Consider a specific industry scenario. Automotive manufacturers want to shift traditional business models toward one that delivers an end-to-end digital experience for its customers, long after the vehicle has left the showroom. Now assume that this experience is linked to the customer and not to the vehicle. This implies deploying a very different business model across an optimized operating model. In this scenario, existing capabilities linked to customers, agreements, vehicles, partners, information, location, products, maps, and other concepts are optimized, aligned, and deployed in new and unique ways to enable value streams such as Take a Trip.
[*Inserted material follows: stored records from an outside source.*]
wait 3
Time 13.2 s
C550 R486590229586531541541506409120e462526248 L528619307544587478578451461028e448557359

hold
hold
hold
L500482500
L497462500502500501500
Where gaps exist, new capabilities and value delivery perspectives are designed and deployed by planning, innovation, product management, and customer experience teams.
The absence of business architecture in this automotive business model and operating model transformation and digitalization example results in individual, often isolated project teams creating random business views and taxonomies that are misaligned with customer experience, product management, and individual business unit perspectives. Business architecture provides rapid framing of these concepts while pointing to reuse opportunities that may be optimized across the operating model, making what once seemed impossible now plausible. The good news is that business architecture is available today for those organizations wishing to capitalize on the discipline and more and more organizations are doing just that.